The back story is that I was waiting for a parade at my small town's annual founders' celebration. In those days, we still used film, so I had five or six rolls in my camera bag (the hand-rolled variety in reusable canisters). I was geared up to take award-winning photos of kids on floats, girls on horses, flags, waving children, etc. Sitting in the city park, I noticed when a mother brought her toddler to the outdoor drinking fountain. Curious and open to the moment, I swung the camera around and snapped three or four photos of the child taking a drink.
So the parade came and went. I took plenty of pictures, none of them award winning (not that that's the point, but I certainly tried). In that unguarded moment at the drinking fountain, however, I captured a unique image of a child reacting to the unfamiliar splash of water. It was apparent the toddler hadn't experienced a drinking fountain before. I didn't know the picture would be interesting, much less award winning. It would run with the title, "Fountain of youth" and it would appear on the front page in lieu of any of the standard parade pictures. It just felt right to make that decision.
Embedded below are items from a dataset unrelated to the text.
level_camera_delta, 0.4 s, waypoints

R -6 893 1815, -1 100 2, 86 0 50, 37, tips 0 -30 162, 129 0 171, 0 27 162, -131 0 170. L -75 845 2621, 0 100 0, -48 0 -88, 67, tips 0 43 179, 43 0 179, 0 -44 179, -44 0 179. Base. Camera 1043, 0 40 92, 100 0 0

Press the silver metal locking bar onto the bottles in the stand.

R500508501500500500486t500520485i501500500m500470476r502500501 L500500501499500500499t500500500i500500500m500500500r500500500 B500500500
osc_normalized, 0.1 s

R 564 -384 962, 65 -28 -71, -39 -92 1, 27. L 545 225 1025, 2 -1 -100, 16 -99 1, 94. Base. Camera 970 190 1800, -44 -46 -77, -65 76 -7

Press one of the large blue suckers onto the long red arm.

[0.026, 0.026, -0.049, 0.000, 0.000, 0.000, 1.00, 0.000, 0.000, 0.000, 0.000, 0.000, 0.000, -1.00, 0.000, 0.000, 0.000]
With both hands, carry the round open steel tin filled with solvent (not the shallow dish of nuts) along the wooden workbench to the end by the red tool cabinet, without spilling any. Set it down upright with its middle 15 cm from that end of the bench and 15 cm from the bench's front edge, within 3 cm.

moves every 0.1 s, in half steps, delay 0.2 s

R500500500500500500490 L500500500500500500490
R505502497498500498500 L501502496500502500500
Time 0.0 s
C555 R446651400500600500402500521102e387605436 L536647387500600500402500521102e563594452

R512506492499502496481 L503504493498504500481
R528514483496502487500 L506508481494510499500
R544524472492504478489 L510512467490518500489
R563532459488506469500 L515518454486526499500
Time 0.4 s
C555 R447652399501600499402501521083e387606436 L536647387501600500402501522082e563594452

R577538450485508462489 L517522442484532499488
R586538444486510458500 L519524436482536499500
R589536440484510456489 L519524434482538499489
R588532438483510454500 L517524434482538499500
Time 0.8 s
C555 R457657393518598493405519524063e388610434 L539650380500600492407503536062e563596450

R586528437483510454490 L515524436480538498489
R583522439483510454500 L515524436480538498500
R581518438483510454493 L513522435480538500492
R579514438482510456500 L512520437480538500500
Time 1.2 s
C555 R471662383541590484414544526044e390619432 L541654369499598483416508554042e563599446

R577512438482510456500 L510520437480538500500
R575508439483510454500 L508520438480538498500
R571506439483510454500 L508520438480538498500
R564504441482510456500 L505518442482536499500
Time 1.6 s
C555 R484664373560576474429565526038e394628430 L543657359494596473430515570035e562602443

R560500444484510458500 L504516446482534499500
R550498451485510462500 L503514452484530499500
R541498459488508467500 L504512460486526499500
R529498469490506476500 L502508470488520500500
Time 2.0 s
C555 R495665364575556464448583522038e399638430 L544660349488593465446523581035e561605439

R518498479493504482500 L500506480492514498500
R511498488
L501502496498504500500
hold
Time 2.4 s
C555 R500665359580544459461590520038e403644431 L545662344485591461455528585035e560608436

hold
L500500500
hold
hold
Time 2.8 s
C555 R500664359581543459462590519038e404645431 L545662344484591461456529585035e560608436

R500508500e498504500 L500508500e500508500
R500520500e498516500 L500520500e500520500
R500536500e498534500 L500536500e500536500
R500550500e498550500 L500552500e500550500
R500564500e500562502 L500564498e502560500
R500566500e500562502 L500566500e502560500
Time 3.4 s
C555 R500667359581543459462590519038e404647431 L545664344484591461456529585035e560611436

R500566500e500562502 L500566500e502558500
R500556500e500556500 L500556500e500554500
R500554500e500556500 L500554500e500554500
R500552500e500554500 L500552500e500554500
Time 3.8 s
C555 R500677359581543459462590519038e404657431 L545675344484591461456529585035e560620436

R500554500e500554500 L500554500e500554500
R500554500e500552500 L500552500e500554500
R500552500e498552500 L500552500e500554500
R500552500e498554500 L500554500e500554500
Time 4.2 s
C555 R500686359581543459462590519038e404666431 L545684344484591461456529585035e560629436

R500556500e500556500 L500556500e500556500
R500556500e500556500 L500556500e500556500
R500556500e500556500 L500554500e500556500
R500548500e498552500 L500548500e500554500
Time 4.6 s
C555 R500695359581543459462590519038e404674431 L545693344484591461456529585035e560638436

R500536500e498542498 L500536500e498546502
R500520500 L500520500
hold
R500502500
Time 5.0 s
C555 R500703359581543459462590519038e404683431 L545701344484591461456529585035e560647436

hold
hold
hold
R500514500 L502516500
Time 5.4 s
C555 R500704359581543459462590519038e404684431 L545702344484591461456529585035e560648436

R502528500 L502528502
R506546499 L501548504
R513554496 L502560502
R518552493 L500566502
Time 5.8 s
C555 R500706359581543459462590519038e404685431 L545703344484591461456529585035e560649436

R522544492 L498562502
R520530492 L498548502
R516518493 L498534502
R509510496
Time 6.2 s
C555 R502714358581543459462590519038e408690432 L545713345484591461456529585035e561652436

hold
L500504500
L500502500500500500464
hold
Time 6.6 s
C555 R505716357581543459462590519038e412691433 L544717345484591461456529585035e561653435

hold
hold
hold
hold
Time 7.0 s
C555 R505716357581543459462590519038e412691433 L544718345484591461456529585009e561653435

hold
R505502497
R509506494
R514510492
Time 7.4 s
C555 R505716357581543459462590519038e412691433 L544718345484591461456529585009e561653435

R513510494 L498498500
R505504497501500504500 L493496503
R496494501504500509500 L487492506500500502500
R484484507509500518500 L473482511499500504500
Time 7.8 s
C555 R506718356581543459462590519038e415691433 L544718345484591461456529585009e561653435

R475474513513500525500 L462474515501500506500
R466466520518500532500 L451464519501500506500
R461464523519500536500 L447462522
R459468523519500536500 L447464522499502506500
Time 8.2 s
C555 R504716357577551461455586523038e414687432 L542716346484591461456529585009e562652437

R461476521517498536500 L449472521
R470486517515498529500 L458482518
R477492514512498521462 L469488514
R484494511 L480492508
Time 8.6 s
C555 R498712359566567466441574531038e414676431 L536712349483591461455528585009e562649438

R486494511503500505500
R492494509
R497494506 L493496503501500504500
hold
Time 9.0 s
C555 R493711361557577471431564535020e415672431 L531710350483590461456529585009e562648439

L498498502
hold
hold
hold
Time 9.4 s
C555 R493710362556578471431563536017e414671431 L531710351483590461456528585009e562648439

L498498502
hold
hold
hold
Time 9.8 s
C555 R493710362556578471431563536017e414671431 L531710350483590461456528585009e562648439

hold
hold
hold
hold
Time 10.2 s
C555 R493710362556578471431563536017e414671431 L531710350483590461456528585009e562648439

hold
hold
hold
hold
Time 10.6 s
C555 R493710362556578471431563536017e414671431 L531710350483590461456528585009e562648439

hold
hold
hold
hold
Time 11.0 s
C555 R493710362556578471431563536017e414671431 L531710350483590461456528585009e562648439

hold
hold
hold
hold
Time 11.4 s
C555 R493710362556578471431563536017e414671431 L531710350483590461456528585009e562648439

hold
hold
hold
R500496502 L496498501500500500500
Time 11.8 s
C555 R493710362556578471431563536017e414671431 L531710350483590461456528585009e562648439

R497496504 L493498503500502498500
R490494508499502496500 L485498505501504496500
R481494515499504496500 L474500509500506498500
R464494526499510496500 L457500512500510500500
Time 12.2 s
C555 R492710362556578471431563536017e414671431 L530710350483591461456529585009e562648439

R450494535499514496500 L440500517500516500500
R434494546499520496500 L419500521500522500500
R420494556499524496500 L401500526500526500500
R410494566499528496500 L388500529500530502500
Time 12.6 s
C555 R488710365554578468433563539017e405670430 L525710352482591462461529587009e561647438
So here's the point: forget the lessons of journalism - and for that matter, set aside the lessons we're taught as adults. Just once and a while, step away from the scripted events or moments of your life and relish those spontaneous interludes. I violated most if not all of the rules of journalism by taking that picture. Was the photo newsworthy? No. Did it represent the biggest events of that weekend? Not at all. The incident itself was mundane, routine, completely unremarkable. It's like taking a picture of someone tying their shoe.
But the photo won first place, and rightfully so. It said more than all of the parade shots put together. It was unscripted and honest.
Once in a while, curiosity and openness to the things that are happening before the big event can make for the most memorable moments.